The front wall 228 of non-adjustable seat support bracket 225 (FIG.
57) includes an elongated aperture 250 near its lower edge. An
elongated synchrotilt bushing 251 (FIG. 62) having a T-shaped cross
section includes a nose surface 252 with barbs 253 thereon for
reversely engaging front wall 228 of seat support bracket 225 at
aperture 250. Specifically, a flanged rear end 254 and the opposing
barbs 253 oppose each other to hold bushing 251 in aperture 250.
Nose surface 252 is configured to protrude through aperture 250,
and barbs 253 are configured to snap lock into front wall 228 in
opposition to flanged rear end 254. A recess 255 is defined in the
rear end of synchrotilt bushing 251 for mateably receiving front
flange 78 of fixed housing 52. The engagement of front flange 78
with bushing 251 defines the seat tilt axis 61.
The relationship of back tilt axis 54, seat tilt axis 61, and
common axis 62 is nearly linear when back upright support bracket
53 is in the fully upright position (FIG. 63).
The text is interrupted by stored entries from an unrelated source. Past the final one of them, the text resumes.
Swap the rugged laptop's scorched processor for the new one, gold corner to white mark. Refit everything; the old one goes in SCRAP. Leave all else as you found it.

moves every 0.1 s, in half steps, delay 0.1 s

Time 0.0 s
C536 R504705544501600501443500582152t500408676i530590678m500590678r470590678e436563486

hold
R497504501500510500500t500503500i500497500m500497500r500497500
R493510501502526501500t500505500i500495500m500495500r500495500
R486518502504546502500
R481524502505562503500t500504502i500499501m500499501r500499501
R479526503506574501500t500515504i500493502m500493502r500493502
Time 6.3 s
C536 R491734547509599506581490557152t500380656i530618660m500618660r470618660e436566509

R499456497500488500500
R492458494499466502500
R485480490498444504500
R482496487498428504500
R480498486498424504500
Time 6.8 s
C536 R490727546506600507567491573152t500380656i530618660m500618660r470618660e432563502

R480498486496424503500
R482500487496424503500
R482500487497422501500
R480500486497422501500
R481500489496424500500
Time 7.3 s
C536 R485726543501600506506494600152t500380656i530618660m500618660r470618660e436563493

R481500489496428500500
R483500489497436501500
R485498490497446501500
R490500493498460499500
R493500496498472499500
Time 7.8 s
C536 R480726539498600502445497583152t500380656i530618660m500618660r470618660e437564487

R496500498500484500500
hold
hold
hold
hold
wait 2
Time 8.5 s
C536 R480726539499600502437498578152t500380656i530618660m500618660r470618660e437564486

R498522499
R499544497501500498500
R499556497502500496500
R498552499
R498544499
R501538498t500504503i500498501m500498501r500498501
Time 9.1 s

This is illustrated
by line 260, which extends through axes 54 and 61, and by line 261,
which extends through axes 54 and 62. As back upright support
bracket 53 moves toward the fully reclined position, common axes 62
moves over-center with respect the line connecting axes 57 and 61.
This is illustrated in FIG. 64 by the alignment of lines 260 and
261 (i.e. the back upright support bracket 53 being in an
intermediate tilted position), and in FIG. 65 by the reversal of
the lines 260 and 261 (i.e. the back upright support bracket being
in the fully reclined position). This near alignment arrangement
provides the minimal movement of front flange 78 within recess 255,
which movement is represented by arrow 262 in FIG. 62. Notably,
common axis 62 is positioned about the same amount above line 260
in the fully upright position (FIG. 63) as it is below line 260 in
the fully reclined position (FIG. 65). This symmetry also minimizes
the translational movement 262, and thus minimizes wear at front
flange 78. By positioning the common axis 62 (i.e. by use of pivot
pins 44) at the sides of back upright support bracket 53, axis 62
can be located in an intermediate position on energy module 30 that
provides a low compact profile (i.e. low vertical overall
dimension) without interfering with other components in energy
module 30. Thus, chair control 30 can be designed with a relatively
thin vertical dimension that provides a low, sleek, aesthetic
profile. A thin vertical dimension is important since control
modules, particularly those with several adjustment features, must
still have a sleek appearance to be aesthetically acceptable even
though a plurality of internal parts must be accommodated. Thus,
the addition of pivot pins 44 and their location are not
unimportant. Also, the clevis-like arrangement of tail flanges 233
(and 234) between ear flanges 192 (and 193) and upright sidewalls
181 (and 182) maintain the stability of pivot pins 44 even though
the pivot pins 44 have a relatively short length.
The seat-angle-adjustable seat support 34A (FIGS. 69-70) includes a
synchrotilt bracket 270 configured to be pivotally mounted on the
front flange 78 of fixed housing 52 (FIG. 92) and to be pivotally
mounted on the ear flanges 57 (i.e. common axis 62). A
seat-engaging angle-adjustable seat support bracket 272 (FIG. 70)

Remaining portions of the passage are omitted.